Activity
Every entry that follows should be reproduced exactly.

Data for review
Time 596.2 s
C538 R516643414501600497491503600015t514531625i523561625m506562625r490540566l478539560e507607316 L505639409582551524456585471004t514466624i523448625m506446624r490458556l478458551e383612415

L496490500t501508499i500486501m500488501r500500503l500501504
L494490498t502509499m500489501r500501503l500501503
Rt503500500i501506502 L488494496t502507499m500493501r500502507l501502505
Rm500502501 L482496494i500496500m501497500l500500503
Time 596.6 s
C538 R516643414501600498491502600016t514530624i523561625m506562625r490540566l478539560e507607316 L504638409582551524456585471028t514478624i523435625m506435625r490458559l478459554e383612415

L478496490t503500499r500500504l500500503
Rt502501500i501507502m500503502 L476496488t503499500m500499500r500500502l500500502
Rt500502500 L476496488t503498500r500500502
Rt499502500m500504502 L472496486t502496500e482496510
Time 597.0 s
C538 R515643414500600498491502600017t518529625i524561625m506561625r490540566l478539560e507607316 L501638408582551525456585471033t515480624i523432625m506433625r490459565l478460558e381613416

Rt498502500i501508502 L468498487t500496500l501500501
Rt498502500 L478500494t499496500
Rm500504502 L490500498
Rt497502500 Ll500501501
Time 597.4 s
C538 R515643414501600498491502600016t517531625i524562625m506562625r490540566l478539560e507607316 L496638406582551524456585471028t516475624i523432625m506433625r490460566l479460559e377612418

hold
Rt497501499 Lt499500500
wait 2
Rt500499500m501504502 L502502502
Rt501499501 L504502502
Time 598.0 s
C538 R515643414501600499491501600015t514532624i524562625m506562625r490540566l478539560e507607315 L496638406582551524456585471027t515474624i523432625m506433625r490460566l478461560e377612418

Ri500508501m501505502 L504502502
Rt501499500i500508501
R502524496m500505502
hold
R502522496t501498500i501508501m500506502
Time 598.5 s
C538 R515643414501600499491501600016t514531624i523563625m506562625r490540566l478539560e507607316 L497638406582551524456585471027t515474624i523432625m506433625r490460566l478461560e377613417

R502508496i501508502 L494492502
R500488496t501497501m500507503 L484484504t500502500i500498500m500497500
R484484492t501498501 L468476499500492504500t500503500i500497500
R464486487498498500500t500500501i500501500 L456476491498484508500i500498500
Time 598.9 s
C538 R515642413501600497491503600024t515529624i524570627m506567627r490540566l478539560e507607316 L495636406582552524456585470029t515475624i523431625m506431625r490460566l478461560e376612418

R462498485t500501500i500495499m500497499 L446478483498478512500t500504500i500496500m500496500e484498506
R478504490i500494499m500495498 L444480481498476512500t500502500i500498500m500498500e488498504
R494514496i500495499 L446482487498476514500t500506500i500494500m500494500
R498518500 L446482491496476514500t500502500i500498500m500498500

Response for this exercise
Time 596.2 s
C538 R516643414501600497491503600015t514531625i523561625m506562625r490540566l478539560e507607316 L505639409582551524456585471004t514466624i523448625m506446624r490458556l478458551e383612415

L496490500t501508499i500486501m500488501r500500503l500501504
L494490498t502509499m500489501r500501503l500501503
Rt503500500i501506502 L488494496t502507499m500493501r500502507l501502505
Rm500502501 L482496494i500496500m501497500l500500503
Time 596.6 s
C538 R516643414501600498491502600016t514530624i523561625m506562625r490540566l478539560e507607316 L504638409582551524456585471028t514478624i523435625m506435625r490458559l478459554e383612415

L478496490t503500499r500500504l500500503
Rt502501500i501507502m500503502 L476496488t503499500m500499500r500500502l500500502
Rt500502500 L476496488t503498500r500500502
Rt499502500m500504502 L472496486t502496500e482496510
Time 597.0 s
C538 R515643414500600498491502600017t518529625i524561625m506561625r490540566l478539560e507607316 L501638408582551525456585471033t515480624i523432625m506433625r490459565l478460558e381613416

Rt498502500i501508502 L468498487t500496500l501500501
Rt498502500 L478500494t499496500
Rm500504502 L490500498
Rt497502500 Ll500501501
Time 597.4 s
C538 R515643414501600498491502600016t517531625i524562625m506562625r490540566l478539560e507607316 L496638406582551524456585471028t516475624i523432625m506433625r490460566l479460559e377612418

hold
Rt497501499 Lt499500500
wait 2
Rt500499500m501504502 L502502502
Rt501499501 L504502502
Time 598.0 s
C538 R515643414501600499491501600015t514532624i524562625m506562625r490540566l478539560e507607315 L496638406582551524456585471027t515474624i523432625m506433625r490460566l478461560e377612418

Ri500508501m501505502 L504502502
Rt501499500i500508501
R502524496m500505502
hold
R502522496t501498500i501508501m500506502
Time 598.5 s
C538 R515643414501600499491501600016t514531624i523563625m506562625r490540566l478539560e507607316 L497638406582551524456585471027t515474624i523432625m506433625r490460566l478461560e377613417

R502508496i501508502 L494492502
R500488496t501497501m500507503 L484484504t500502500i500498500m500497500
R484484492t501498501 L468476499500492504500t500503500i500497500
R464486487498498500500t500500501i500501500 L456476491498484508500i500498500
Time 598.9 s
C538 R515642413501600497491503600024t515529624i524570627m506567627r490540566l478539560e507607316 L495636406582552524456585470029t515475624i523431625m506431625r490460566l478461560e376612418

R462498485t500501500i500495499m500497499 L446478483498478512500t500504500i500496500m500496500e484498506
R478504490i500494499m500495498 L444480481498476512500t500502500i500498500m500498500e488498504
R494514496i500495499 L446482487498476514500t500506500i500494500m500494500
R498518500 L446482491496476514500t500502500i500498500m500498500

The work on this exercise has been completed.